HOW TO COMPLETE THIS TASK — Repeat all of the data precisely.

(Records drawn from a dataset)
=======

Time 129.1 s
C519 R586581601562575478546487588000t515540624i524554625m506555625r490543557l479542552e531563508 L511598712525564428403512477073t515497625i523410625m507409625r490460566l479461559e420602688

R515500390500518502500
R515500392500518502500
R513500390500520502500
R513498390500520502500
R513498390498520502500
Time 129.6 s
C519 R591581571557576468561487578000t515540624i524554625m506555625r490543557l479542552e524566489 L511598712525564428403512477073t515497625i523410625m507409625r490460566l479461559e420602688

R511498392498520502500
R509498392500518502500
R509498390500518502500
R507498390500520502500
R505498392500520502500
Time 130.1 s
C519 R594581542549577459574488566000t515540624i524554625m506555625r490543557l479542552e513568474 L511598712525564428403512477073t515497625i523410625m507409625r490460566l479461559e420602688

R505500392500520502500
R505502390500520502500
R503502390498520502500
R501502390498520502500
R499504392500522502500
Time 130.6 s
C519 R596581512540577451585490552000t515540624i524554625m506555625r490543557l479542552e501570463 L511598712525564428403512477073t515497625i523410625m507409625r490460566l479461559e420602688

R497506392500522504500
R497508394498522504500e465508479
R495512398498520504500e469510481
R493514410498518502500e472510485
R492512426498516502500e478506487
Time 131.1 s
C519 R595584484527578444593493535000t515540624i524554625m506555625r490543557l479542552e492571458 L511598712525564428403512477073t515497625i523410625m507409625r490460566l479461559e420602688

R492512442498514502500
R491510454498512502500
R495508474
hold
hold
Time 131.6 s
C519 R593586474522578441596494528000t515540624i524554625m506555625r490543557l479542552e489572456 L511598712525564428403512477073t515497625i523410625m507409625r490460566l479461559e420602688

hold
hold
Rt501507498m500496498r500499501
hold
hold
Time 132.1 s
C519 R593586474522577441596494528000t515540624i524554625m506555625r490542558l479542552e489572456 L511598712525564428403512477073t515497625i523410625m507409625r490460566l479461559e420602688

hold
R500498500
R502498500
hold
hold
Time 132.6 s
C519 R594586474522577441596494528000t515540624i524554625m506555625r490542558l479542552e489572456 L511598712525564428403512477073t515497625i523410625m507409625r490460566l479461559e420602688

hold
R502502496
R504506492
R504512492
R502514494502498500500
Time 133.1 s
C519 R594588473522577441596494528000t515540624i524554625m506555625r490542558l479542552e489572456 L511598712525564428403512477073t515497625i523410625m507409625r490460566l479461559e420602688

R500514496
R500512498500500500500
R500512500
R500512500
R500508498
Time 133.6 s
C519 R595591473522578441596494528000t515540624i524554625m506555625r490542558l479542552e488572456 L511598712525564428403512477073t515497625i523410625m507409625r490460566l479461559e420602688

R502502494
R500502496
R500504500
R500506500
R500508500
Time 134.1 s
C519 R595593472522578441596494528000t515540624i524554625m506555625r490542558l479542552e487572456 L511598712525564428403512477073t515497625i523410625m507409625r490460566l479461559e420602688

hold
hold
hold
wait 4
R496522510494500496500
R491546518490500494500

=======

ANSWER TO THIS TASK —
Time 129.1 s
C519 R586581601562575478546487588000t515540624i524554625m506555625r490543557l479542552e531563508 L511598712525564428403512477073t515497625i523410625m507409625r490460566l479461559e420602688

R515500390500518502500
R515500392500518502500
R513500390500520502500
R513498390500520502500
R513498390498520502500
Time 129.6 s
C519 R591581571557576468561487578000t515540624i524554625m506555625r490543557l479542552e524566489 L511598712525564428403512477073t515497625i523410625m507409625r490460566l479461559e420602688

R511498392498520502500
R509498392500518502500
R509498390500518502500
R507498390500520502500
R505498392500520502500
Time 130.1 s
C519 R594581542549577459574488566000t515540624i524554625m506555625r490543557l479542552e513568474 L511598712525564428403512477073t515497625i523410625m507409625r490460566l479461559e420602688

R505500392500520502500
R505502390500520502500
R503502390498520502500
R501502390498520502500
R499504392500522502500
Time 130.6 s
C519 R596581512540577451585490552000t515540624i524554625m506555625r490543557l479542552e501570463 L511598712525564428403512477073t515497625i523410625m507409625r490460566l479461559e420602688

R497506392500522504500
R497508394498522504500e465508479
R495512398498520504500e469510481
R493514410498518502500e472510485
R492512426498516502500e478506487
Time 131.1 s
C519 R595584484527578444593493535000t515540624i524554625m506555625r490543557l479542552e492571458 L511598712525564428403512477073t515497625i523410625m507409625r490460566l479461559e420602688

R492512442498514502500
R491510454498512502500
R495508474
hold
hold
Time 131.6 s
C519 R593586474522578441596494528000t515540624i524554625m506555625r490543557l479542552e489572456 L511598712525564428403512477073t515497625i523410625m507409625r490460566l479461559e420602688

hold
hold
Rt501507498m500496498r500499501
hold
hold
Time 132.1 s
C519 R593586474522577441596494528000t515540624i524554625m506555625r490542558l479542552e489572456 L511598712525564428403512477073t515497625i523410625m507409625r490460566l479461559e420602688

hold
R500498500
R502498500
hold
hold
Time 132.6 s
C519 R594586474522577441596494528000t515540624i524554625m506555625r490542558l479542552e489572456 L511598712525564428403512477073t515497625i523410625m507409625r490460566l479461559e420602688

hold
R502502496
R504506492
R504512492
R502514494502498500500
Time 133.1 s
C519 R594588473522577441596494528000t515540624i524554625m506555625r490542558l479542552e489572456 L511598712525564428403512477073t515497625i523410625m507409625r490460566l479461559e420602688

R500514496
R500512498500500500500
R500512500
R500512500
R500508498
Time 133.6 s
C519 R595591473522578441596494528000t515540624i524554625m506555625r490542558l479542552e488572456 L511598712525564428403512477073t515497625i523410625m507409625r490460566l479461559e420602688

R502502494
R500502496
R500504500
R500506500
R500508500
Time 134.1 s
C519 R595593472522578441596494528000t515540624i524554625m506555625r490542558l479542552e487572456 L511598712525564428403512477073t515497625i523410625m507409625r490460566l479461559e420602688

hold
hold
hold
wait 4
R496522510494500496500
R491546518490500494500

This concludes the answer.